«(…) O que vos quero dizer, porque o descobri, é que o mundo dos vossos
mortos está alterado, estão inquietos e celebram assembleias e todo o tipo de
reuniões, mas ignoro ainda por que motivos e com que fim. Há dois meses que venho
escutando as tumbas dos vossos antepassados, tanto os sepulcros novos das catedrais
como os velhos e vazios do destruído Mosteiro de Santo Mauro e posso
assegurar-vos que, na sua inquietação de mortos sérios, se remexem que, através
do silêncio e da distância, se falam, há vozes que se ouvem como colóquios
remotos e não se pode entender o que dizem, de tão distantes, de tão fundo. As
vozes dos mortos pressagiam alterações e prodígios, são como os rumores da
terra que precedem o terramoto, segundo dizem, eu nunca os vi nem os ouvi.
Sereníssima Alteza, sonhei que a Torre de Menagem caía e recobrava em
seguida o seu aprumo e sonhei que um barco se afundava e emergia meia milha
mais adiante, sem que parecesse ter-se afogado ninguém da tripulação, sem que
os guardas da Torre tenham sofrido qualquer dano. São avisos, senhor, estes
sonhos, não sei se do Inferno, isso não está esclarecido. Sereníssima Alteza,
isto não é tudo, é só o princípio. O mundo da Verdade dormia. Agora, de
repente, desperta e estes são alguns sintomas. Porque será, senhor? Os avisos
que meu avô revelou ao vosso precederam a chegada de Napoleão. Que anunciam
agora as vozes, as sacudidelas, os alvoroços dos mortos? Espero que, daqui a
algum tempo, ambos cheguemos a sabê-lo. Vesti a horrorosa sobrecasaca cor de
tabaco para assistir no domingo aos ofícios: de bom grado lhe teria
acrescentado um cartaz nas costas no qual, com letras bem visíveis, teria
escrito:
Para mim não é segredo, meu amigo.
O que vai acontecer é que o meu primo me vai derrubar do trono, nem
mais, nem menos.
Não seria decoroso, ainda que conveniente. Quanto à sobrecasaca,
vesti-a, contudo, porque, assim, o misterioso informador ia-me mantendo a par
de todos os prodígios que via por sua conta e deixava-me tempo livre para as
minhas vulgaridades. Admirável servidor, espelho de súbditos leais e de
videntes! Foi pena a sua insistência no anonimato. Foi assim que fiquei a
saber, quando ainda era grão-duque, das cavalgadas nocturnas dos meus mortos.
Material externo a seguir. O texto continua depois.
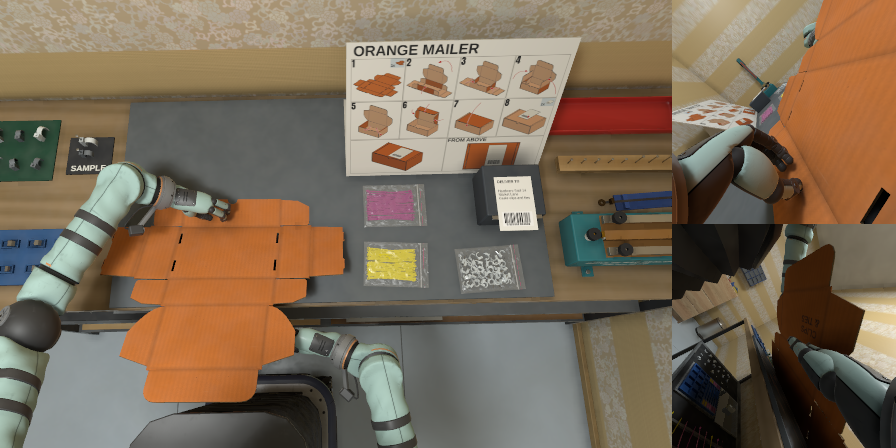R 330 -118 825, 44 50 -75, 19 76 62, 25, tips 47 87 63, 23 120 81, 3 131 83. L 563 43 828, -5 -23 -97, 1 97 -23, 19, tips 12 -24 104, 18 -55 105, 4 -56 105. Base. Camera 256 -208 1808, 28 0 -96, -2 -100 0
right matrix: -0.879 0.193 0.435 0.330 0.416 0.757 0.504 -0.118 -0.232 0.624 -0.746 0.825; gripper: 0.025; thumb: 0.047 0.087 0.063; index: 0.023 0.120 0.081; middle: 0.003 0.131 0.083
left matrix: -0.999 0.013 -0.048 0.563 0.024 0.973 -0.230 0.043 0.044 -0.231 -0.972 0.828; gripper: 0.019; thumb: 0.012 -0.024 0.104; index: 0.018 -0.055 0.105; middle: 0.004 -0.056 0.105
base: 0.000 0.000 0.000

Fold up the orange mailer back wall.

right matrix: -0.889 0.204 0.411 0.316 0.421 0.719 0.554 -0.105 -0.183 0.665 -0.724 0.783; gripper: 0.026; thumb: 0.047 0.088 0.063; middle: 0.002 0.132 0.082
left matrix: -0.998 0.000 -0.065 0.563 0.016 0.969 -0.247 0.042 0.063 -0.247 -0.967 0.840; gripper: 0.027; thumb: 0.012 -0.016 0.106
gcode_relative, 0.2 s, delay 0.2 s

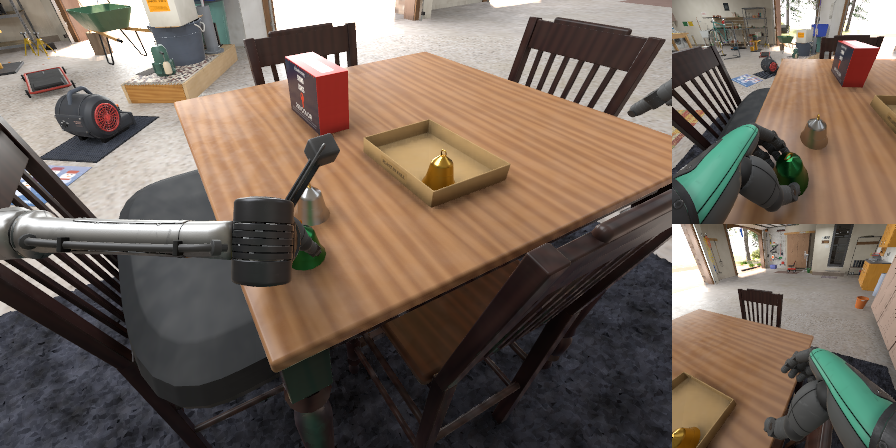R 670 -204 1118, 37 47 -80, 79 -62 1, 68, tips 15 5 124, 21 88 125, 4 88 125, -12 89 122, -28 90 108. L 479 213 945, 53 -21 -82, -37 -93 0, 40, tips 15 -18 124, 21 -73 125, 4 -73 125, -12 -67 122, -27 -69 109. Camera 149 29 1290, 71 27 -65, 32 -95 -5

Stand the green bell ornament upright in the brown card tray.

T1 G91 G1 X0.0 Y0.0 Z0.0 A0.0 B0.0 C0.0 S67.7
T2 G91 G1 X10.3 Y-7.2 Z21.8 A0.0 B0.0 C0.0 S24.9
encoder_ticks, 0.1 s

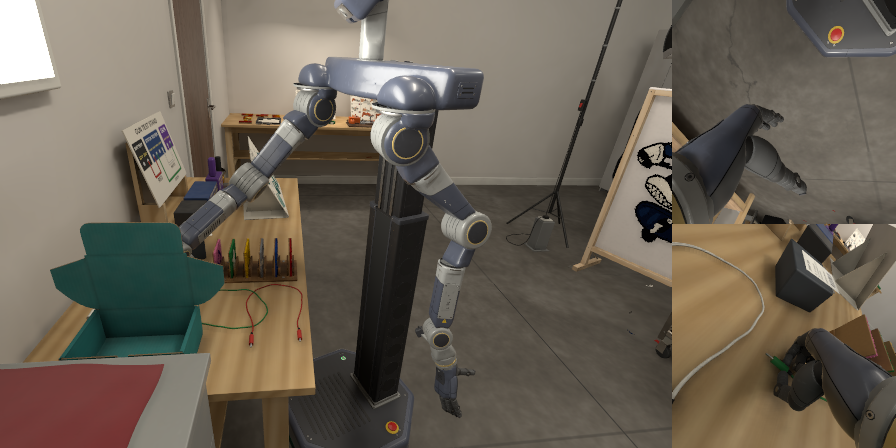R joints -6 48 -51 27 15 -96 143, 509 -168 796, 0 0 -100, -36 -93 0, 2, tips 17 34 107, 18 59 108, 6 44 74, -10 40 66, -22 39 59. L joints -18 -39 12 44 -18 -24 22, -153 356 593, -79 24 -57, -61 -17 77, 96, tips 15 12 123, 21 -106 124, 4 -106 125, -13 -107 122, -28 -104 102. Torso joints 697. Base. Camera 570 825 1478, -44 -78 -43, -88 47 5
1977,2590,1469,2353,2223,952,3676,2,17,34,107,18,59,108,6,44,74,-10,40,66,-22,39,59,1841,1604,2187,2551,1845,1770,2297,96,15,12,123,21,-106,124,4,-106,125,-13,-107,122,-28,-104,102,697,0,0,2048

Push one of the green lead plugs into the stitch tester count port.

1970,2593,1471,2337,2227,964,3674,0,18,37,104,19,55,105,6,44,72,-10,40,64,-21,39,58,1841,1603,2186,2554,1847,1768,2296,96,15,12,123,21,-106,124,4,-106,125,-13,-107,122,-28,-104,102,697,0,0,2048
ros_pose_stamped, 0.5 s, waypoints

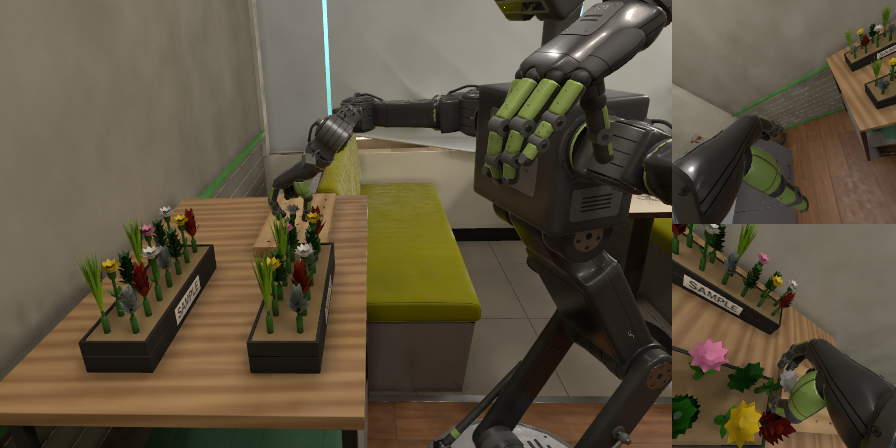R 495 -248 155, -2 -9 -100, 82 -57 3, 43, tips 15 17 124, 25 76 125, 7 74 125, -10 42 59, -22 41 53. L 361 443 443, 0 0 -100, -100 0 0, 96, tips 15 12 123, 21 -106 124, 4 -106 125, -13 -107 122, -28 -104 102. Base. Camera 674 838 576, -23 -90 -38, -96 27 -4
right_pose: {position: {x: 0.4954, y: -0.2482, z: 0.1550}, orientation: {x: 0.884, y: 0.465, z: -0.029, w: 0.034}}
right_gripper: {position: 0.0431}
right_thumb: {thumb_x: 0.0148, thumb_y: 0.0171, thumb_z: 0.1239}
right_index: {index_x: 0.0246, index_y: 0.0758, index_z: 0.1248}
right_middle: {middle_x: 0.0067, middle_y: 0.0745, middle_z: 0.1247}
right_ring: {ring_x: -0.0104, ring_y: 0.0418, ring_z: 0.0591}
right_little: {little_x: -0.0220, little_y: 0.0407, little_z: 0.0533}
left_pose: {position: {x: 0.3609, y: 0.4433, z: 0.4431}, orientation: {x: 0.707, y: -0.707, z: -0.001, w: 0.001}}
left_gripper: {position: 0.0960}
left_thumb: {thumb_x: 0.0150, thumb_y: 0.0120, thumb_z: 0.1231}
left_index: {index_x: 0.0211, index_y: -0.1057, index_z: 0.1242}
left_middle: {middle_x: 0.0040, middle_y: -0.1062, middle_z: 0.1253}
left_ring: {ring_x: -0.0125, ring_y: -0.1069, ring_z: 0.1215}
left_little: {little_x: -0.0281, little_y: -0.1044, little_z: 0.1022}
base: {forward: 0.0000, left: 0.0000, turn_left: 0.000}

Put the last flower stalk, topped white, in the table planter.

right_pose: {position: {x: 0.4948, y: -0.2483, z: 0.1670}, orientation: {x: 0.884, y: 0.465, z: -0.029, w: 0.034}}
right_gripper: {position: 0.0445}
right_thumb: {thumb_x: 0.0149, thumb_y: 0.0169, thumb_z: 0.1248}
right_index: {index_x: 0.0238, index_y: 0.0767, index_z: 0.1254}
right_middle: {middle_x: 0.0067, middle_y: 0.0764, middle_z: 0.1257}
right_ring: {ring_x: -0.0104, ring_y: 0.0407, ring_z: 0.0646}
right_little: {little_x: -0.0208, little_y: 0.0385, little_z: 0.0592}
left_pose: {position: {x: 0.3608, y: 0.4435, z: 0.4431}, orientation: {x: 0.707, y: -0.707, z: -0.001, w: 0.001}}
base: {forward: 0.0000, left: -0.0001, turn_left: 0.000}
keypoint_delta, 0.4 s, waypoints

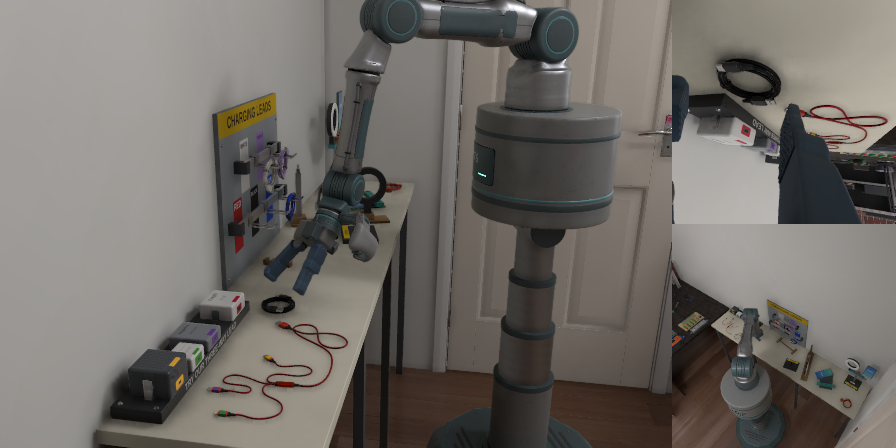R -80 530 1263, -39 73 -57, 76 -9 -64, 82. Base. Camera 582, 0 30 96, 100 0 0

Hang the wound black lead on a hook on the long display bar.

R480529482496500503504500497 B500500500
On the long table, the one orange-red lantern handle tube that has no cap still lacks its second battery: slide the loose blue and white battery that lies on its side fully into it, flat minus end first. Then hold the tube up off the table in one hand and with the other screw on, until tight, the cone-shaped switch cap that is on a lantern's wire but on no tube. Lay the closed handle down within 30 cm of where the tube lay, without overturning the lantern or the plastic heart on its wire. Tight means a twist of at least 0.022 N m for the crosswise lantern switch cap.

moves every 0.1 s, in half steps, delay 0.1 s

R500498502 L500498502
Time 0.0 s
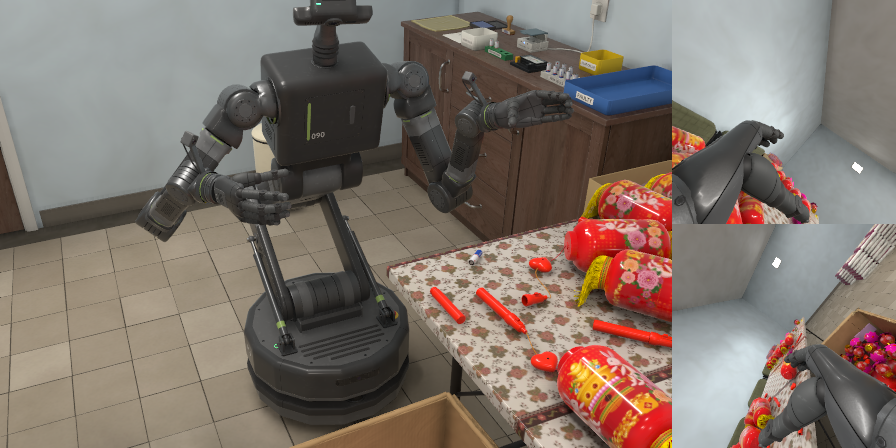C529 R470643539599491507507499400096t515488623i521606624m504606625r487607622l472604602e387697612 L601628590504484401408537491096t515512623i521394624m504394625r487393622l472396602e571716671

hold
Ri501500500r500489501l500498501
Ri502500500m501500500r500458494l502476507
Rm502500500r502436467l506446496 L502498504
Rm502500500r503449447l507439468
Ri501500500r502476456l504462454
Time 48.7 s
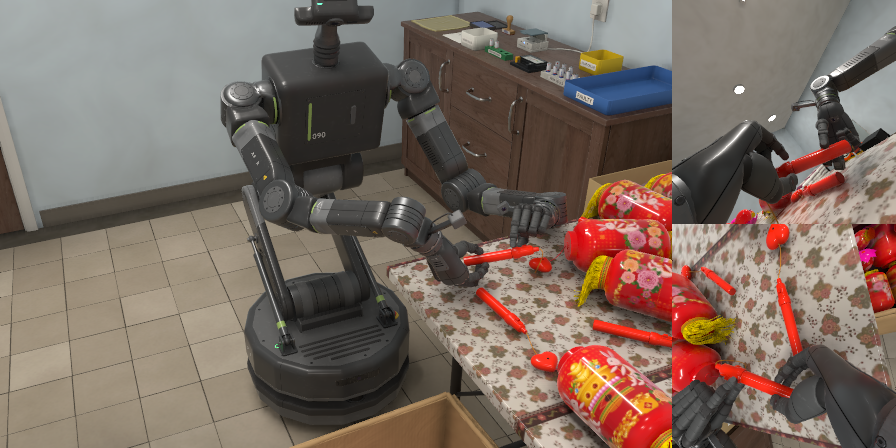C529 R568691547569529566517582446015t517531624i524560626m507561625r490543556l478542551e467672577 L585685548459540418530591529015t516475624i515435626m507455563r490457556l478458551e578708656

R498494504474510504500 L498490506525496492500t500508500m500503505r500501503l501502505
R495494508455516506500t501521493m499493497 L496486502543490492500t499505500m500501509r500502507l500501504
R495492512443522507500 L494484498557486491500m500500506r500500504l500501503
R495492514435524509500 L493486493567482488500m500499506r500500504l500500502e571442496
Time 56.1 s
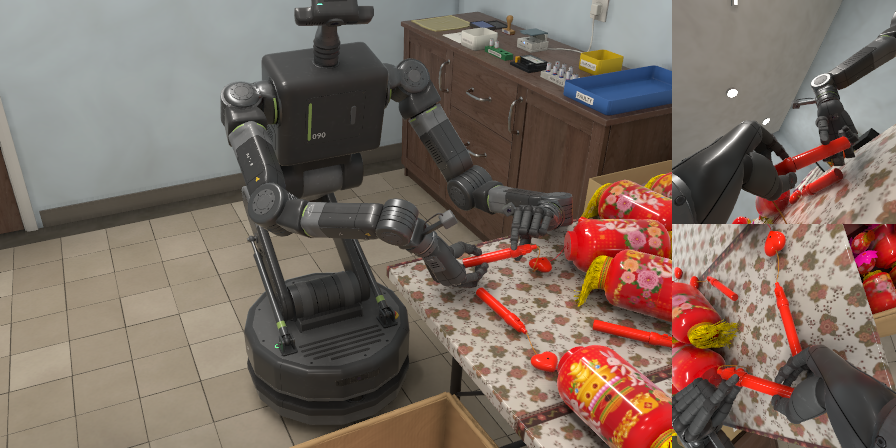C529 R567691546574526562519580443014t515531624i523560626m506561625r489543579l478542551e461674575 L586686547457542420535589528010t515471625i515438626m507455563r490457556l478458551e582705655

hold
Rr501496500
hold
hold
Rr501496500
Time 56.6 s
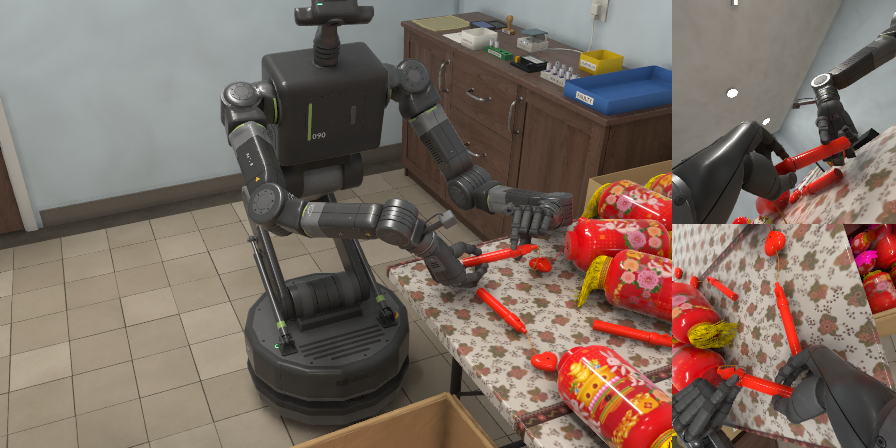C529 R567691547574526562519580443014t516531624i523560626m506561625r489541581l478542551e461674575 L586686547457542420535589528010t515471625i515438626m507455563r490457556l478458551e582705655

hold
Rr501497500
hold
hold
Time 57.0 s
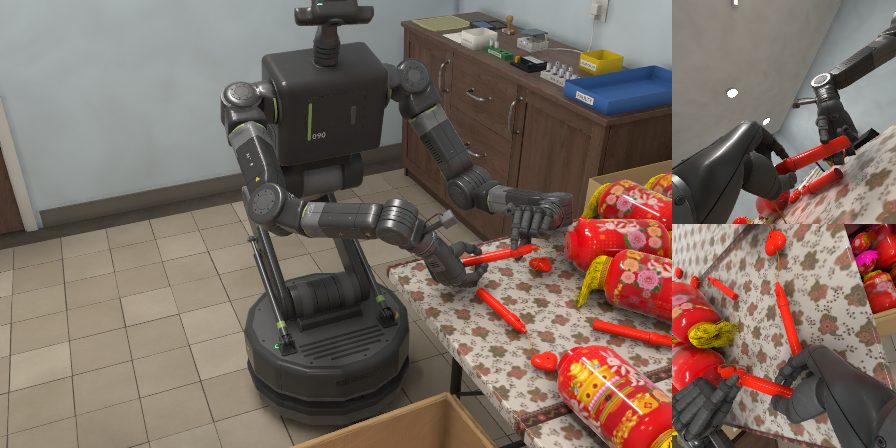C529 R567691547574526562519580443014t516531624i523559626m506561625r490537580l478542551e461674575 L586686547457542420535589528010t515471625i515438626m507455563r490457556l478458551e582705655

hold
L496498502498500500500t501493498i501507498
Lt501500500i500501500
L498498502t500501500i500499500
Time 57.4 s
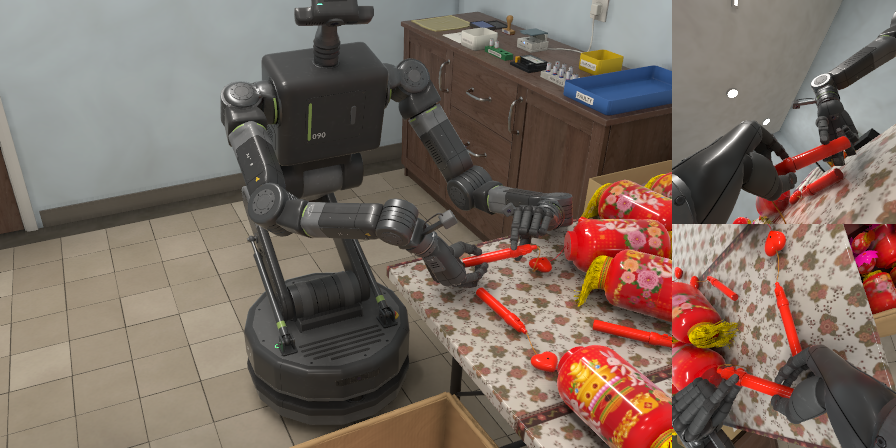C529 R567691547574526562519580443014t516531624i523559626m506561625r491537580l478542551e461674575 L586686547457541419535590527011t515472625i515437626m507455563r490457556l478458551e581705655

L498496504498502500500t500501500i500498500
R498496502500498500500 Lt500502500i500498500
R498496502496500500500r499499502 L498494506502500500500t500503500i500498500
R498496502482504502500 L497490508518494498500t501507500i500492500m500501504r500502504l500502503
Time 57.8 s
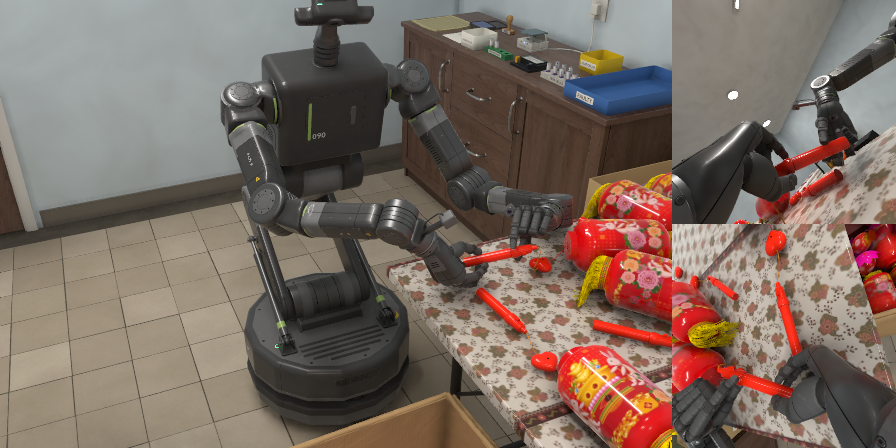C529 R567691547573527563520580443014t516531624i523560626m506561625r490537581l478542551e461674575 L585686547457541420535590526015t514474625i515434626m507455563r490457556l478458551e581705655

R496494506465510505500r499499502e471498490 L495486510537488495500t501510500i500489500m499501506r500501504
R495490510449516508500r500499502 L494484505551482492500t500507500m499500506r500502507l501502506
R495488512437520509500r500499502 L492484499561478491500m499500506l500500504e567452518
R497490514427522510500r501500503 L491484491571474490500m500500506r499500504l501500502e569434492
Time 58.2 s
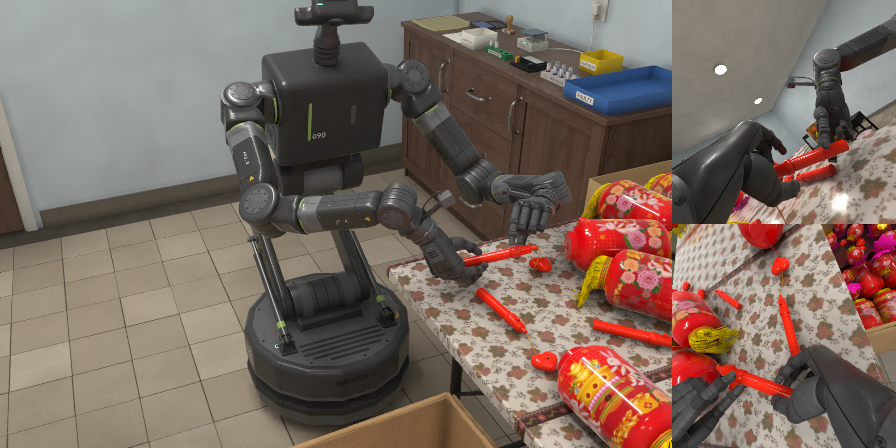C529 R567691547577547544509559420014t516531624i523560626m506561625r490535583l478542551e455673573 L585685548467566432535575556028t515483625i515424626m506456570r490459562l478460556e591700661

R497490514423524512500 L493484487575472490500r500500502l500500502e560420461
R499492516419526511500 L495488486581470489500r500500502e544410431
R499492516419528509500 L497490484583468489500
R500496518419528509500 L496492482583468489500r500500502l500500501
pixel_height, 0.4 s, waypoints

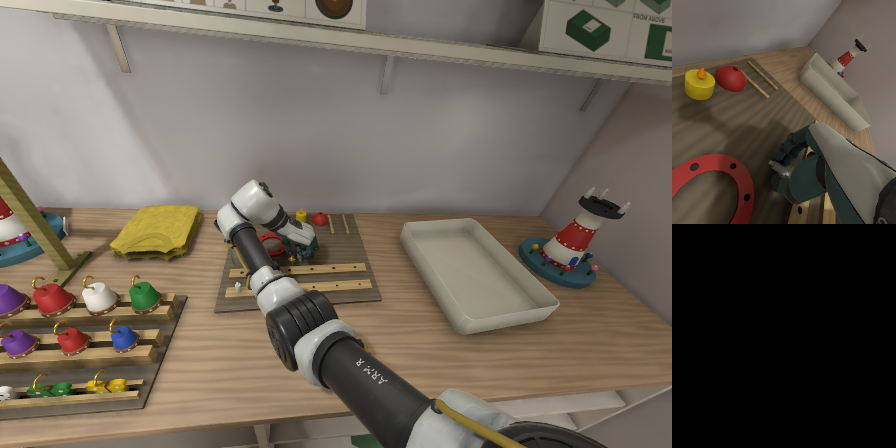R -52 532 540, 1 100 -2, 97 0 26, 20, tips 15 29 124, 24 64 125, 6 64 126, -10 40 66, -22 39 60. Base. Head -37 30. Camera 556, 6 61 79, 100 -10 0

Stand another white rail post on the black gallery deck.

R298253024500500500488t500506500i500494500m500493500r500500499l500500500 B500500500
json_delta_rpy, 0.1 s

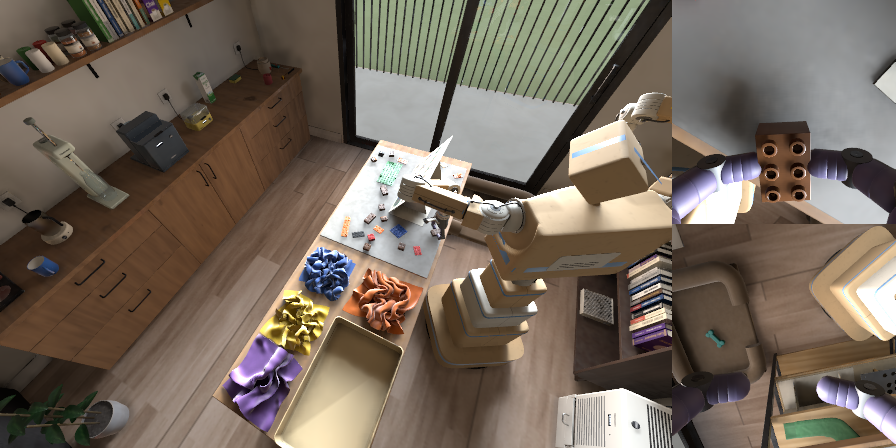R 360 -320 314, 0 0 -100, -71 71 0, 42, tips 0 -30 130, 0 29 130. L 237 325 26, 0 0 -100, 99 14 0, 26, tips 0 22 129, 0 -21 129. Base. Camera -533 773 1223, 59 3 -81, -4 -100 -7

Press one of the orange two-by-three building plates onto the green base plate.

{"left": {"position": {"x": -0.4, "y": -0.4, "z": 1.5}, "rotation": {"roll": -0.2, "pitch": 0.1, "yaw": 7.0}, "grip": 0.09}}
Agora que estou destronado, vejo os que regressam do mar. E falarei deles.
Será conveniente que apresente, também, ao comandante dos meus
exércitos, o meu amigo Fritz, barão de Cronstadt por concessão do czar Pedro I
a um antepassado seu. Não sei qual dos meus avós autorizou a família dele a
usar o título no meu país. Em sociedade, chamavam-lhe Cronstadt; no quartel,
comandante; no meu palácio, simplesmente, Fritz». In Gonzalo Torrent, La Rosa de
los vientos, A Rosa dos Ventos, Materiais para uma Opereta sem Música, Difel,
Linda-a-Velha, 1995, ISBN 972-29-0326-8.